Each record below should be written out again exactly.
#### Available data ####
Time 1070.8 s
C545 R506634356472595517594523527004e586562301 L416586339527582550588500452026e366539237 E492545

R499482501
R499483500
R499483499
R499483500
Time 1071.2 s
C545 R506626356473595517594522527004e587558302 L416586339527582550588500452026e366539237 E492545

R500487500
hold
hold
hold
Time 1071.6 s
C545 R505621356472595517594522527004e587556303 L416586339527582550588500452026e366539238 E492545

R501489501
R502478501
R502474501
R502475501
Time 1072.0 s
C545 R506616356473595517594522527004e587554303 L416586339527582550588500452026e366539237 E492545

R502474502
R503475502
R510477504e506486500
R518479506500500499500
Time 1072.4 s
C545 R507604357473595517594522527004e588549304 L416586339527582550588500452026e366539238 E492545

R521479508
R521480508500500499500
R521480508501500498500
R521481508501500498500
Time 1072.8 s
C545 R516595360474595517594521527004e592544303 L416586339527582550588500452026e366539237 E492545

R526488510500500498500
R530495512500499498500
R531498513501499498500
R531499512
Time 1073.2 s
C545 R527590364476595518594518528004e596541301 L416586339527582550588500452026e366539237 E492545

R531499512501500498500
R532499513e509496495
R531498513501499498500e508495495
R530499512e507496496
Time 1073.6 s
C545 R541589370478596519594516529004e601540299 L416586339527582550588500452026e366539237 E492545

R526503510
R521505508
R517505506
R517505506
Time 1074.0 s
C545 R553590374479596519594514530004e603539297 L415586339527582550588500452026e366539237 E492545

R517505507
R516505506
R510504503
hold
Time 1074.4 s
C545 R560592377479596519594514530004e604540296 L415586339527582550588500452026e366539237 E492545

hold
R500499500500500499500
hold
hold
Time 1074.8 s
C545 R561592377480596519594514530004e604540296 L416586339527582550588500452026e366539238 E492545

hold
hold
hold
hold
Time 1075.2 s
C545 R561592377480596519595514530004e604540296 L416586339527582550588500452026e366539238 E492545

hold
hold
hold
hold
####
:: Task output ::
Time 1070.8 s
C545 R506634356472595517594523527004e586562301 L416586339527582550588500452026e366539237 E492545

R499482501
R499483500
R499483499
R499483500
Time 1071.2 s
C545 R506626356473595517594522527004e587558302 L416586339527582550588500452026e366539237 E492545

R500487500
hold
hold
hold
Time 1071.6 s
C545 R505621356472595517594522527004e587556303 L416586339527582550588500452026e366539238 E492545

R501489501
R502478501
R502474501
R502475501
Time 1072.0 s
C545 R506616356473595517594522527004e587554303 L416586339527582550588500452026e366539237 E492545

R502474502
R503475502
R510477504e506486500
R518479506500500499500
Time 1072.4 s
C545 R507604357473595517594522527004e588549304 L416586339527582550588500452026e366539238 E492545

R521479508
R521480508500500499500
R521480508501500498500
R521481508501500498500
Time 1072.8 s
C545 R516595360474595517594521527004e592544303 L416586339527582550588500452026e366539237 E492545

R526488510500500498500
R530495512500499498500
R531498513501499498500
R531499512
Time 1073.2 s
C545 R527590364476595518594518528004e596541301 L416586339527582550588500452026e366539237 E492545

R531499512501500498500
R532499513e509496495
R531498513501499498500e508495495
R530499512e507496496
Time 1073.6 s
C545 R541589370478596519594516529004e601540299 L416586339527582550588500452026e366539237 E492545

R526503510
R521505508
R517505506
R517505506
Time 1074.0 s
C545 R553590374479596519594514530004e603539297 L415586339527582550588500452026e366539237 E492545

R517505507
R516505506
R510504503
hold
Time 1074.4 s
C545 R560592377479596519594514530004e604540296 L415586339527582550588500452026e366539237 E492545

hold
R500499500500500499500
hold
hold
Time 1074.8 s
C545 R561592377480596519594514530004e604540296 L416586339527582550588500452026e366539238 E492545

hold
hold
hold
hold
Time 1075.2 s
C545 R561592377480596519595514530004e604540296 L416586339527582550588500452026e366539238 E492545

hold
hold
hold
hold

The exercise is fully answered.